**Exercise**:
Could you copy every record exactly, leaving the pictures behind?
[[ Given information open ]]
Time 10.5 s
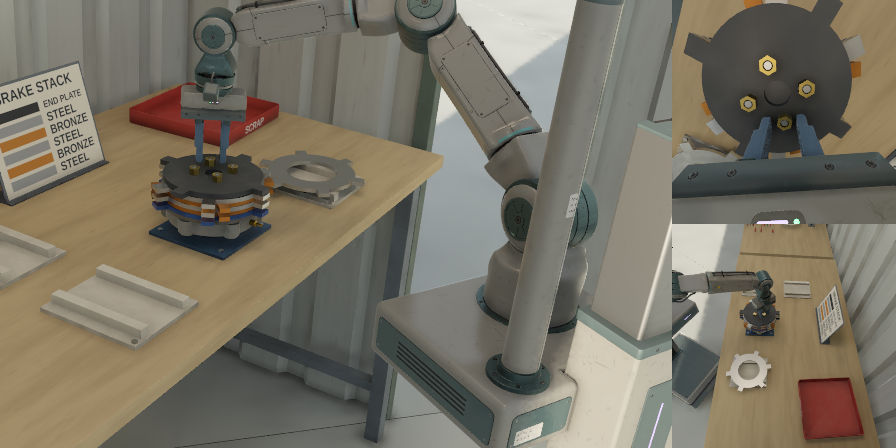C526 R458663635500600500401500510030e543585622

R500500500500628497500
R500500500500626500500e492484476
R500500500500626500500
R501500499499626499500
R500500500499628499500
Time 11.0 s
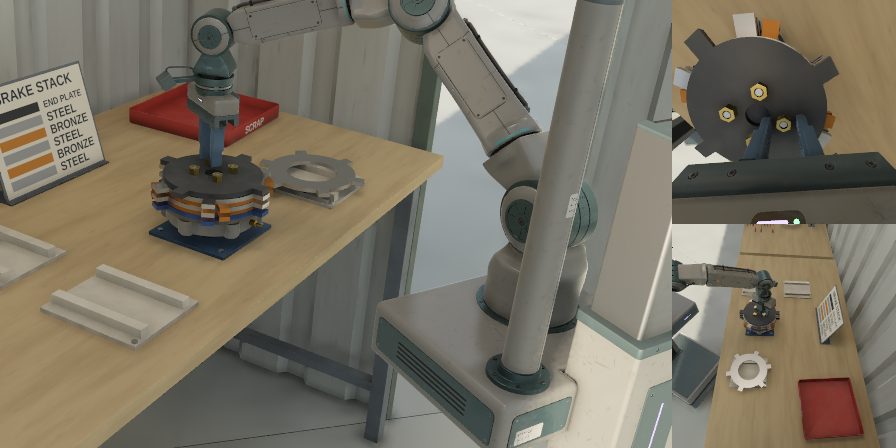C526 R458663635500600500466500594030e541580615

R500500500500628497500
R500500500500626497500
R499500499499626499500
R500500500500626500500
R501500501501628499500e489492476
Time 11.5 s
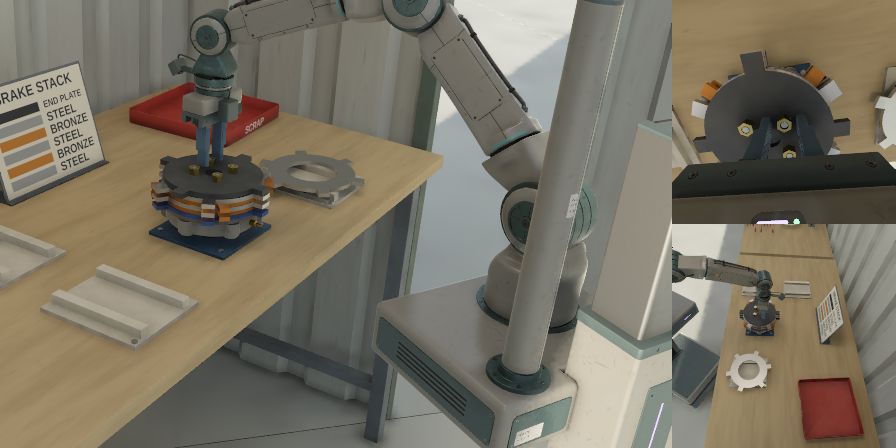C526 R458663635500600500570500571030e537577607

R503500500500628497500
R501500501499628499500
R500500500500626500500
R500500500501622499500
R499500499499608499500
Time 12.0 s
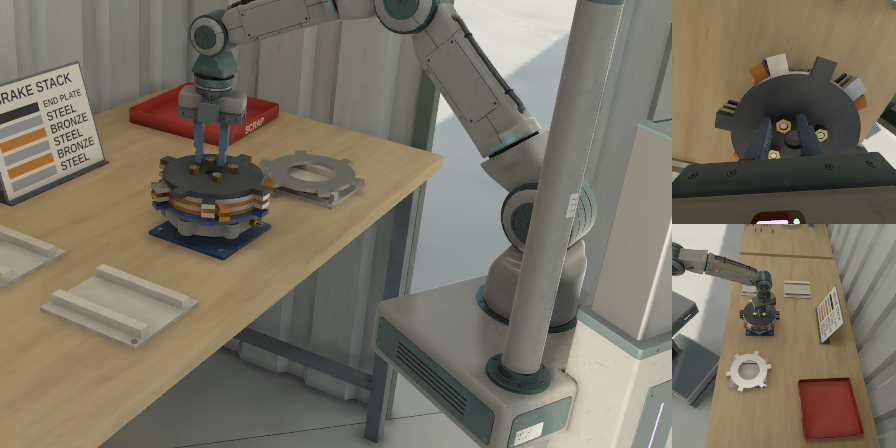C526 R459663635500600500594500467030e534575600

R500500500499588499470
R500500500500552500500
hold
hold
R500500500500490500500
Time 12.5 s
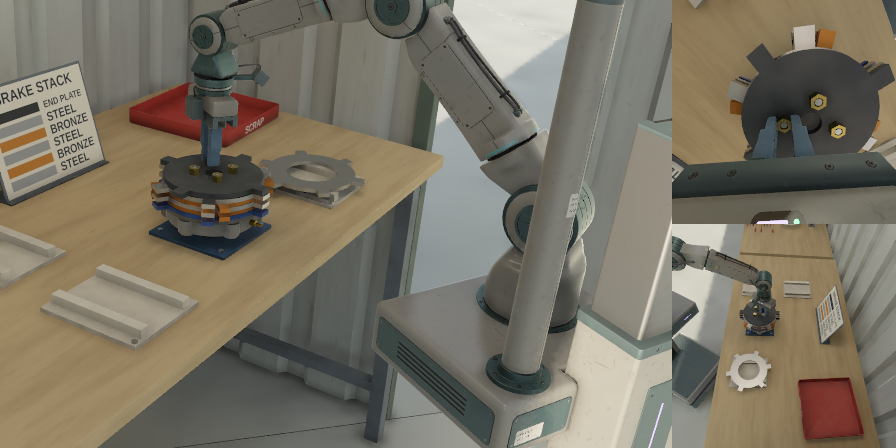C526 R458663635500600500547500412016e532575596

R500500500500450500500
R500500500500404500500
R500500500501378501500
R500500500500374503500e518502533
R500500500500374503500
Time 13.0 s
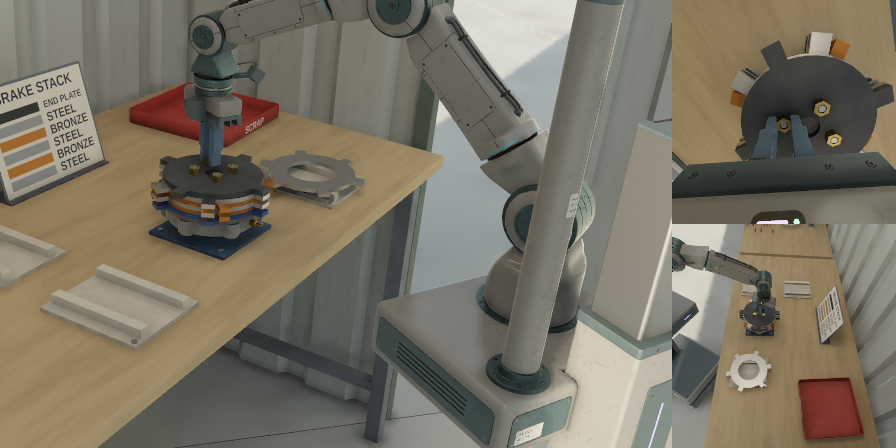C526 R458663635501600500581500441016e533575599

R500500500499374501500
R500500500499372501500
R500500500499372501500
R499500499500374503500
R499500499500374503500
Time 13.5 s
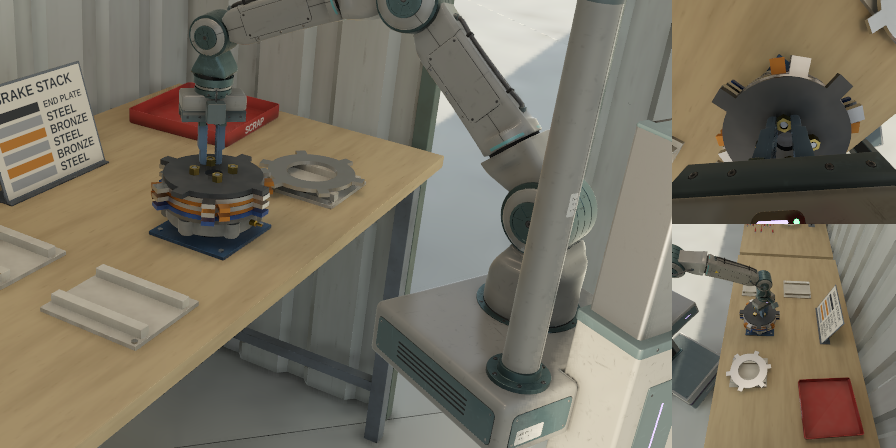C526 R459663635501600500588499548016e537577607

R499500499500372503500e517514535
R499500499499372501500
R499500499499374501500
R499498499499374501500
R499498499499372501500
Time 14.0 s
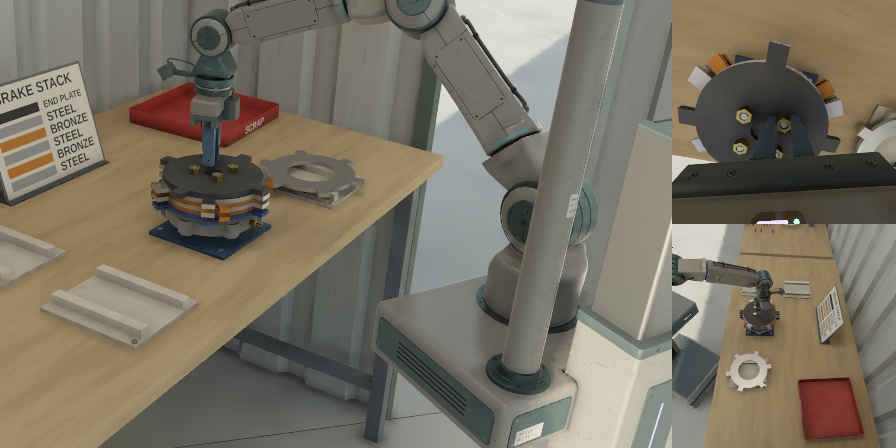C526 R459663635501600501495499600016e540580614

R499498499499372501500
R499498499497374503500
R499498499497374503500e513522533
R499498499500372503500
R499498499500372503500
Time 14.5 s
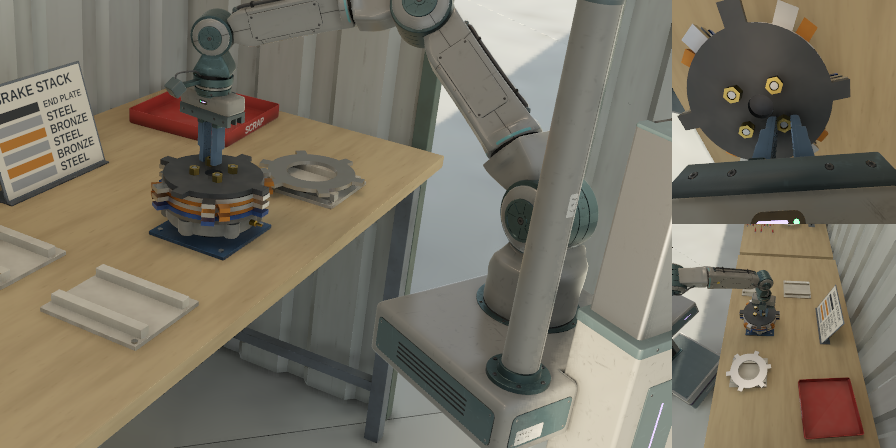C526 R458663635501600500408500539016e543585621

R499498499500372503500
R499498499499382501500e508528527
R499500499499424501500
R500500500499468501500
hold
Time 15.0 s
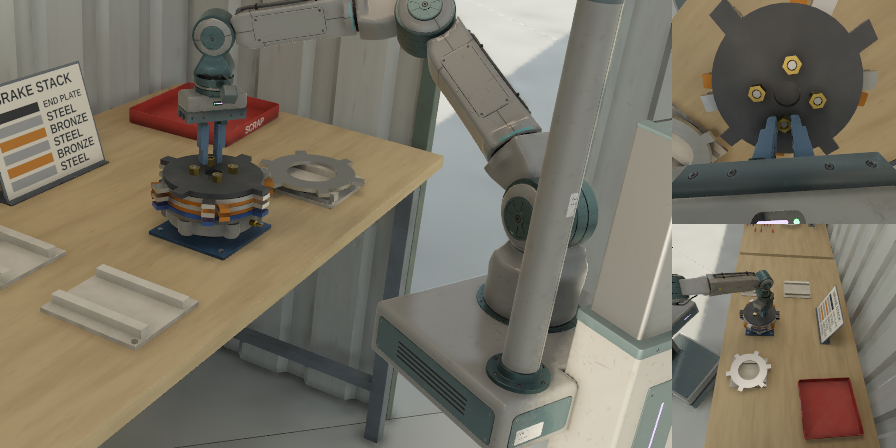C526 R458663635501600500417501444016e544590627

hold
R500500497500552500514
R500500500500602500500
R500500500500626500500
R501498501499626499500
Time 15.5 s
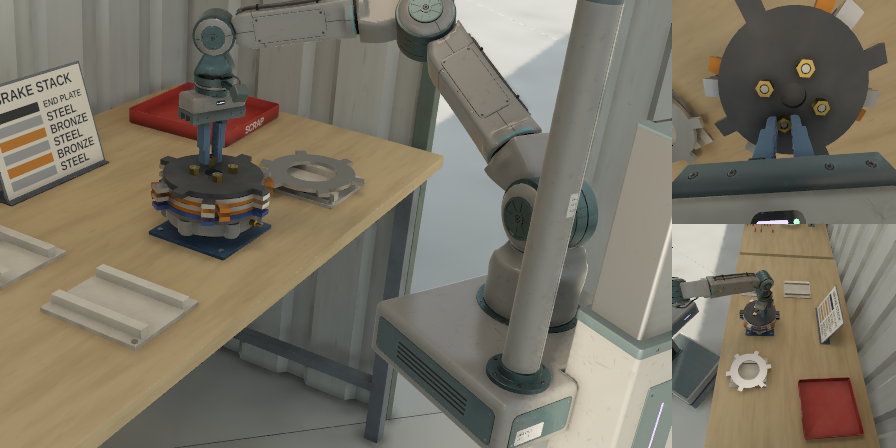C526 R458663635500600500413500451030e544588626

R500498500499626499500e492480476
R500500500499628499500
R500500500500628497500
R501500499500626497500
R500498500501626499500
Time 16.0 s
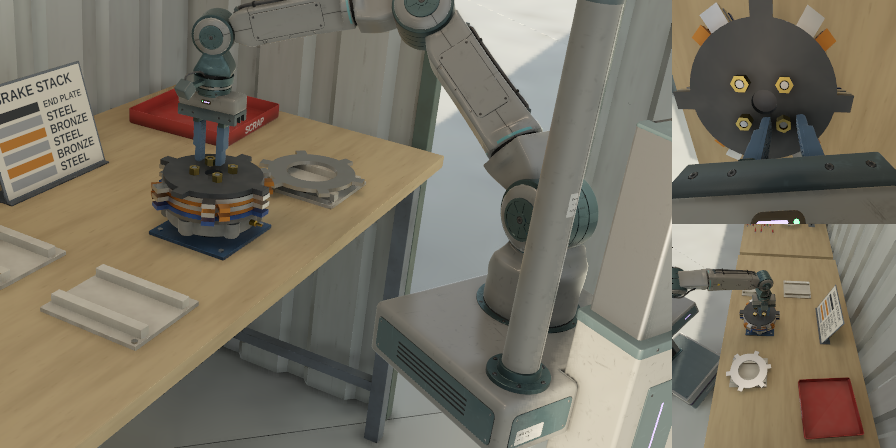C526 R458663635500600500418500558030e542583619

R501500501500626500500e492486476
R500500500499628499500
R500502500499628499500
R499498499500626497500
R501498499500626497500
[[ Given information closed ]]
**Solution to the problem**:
Time 10.5 s
C526 R458663635500600500401500510030e543585622

R500500500500628497500
R500500500500626500500e492484476
R500500500500626500500
R501500499499626499500
R500500500499628499500
Time 11.0 s
C526 R458663635500600500466500594030e541580615

R500500500500628497500
R500500500500626497500
R499500499499626499500
R500500500500626500500
R501500501501628499500e489492476
Time 11.5 s
C526 R458663635500600500570500571030e537577607

R503500500500628497500
R501500501499628499500
R500500500500626500500
R500500500501622499500
R499500499499608499500
Time 12.0 s
C526 R459663635500600500594500467030e534575600

R500500500499588499470
R500500500500552500500
hold
hold
R500500500500490500500
Time 12.5 s
C526 R458663635500600500547500412016e532575596

R500500500500450500500
R500500500500404500500
R500500500501378501500
R500500500500374503500e518502533
R500500500500374503500
Time 13.0 s
C526 R458663635501600500581500441016e533575599

R500500500499374501500
R500500500499372501500
R500500500499372501500
R499500499500374503500
R499500499500374503500
Time 13.5 s
C526 R459663635501600500588499548016e537577607

R499500499500372503500e517514535
R499500499499372501500
R499500499499374501500
R499498499499374501500
R499498499499372501500
Time 14.0 s
C526 R459663635501600501495499600016e540580614

R499498499499372501500
R499498499497374503500
R499498499497374503500e513522533
R499498499500372503500
R499498499500372503500
Time 14.5 s
C526 R458663635501600500408500539016e543585621

R499498499500372503500
R499498499499382501500e508528527
R499500499499424501500
R500500500499468501500
hold
Time 15.0 s
C526 R458663635501600500417501444016e544590627

hold
R500500497500552500514
R500500500500602500500
R500500500500626500500
R501498501499626499500
Time 15.5 s
C526 R458663635500600500413500451030e544588626

R500498500499626499500e492480476
R500500500499628499500
R500500500500628497500
R501500499500626497500
R500498500501626499500
Time 16.0 s
C526 R458663635500600500418500558030e542583619

R501500501500626500500e492486476
R500500500499628499500
R500502500499628499500
R499498499500626497500
R501498499500626497500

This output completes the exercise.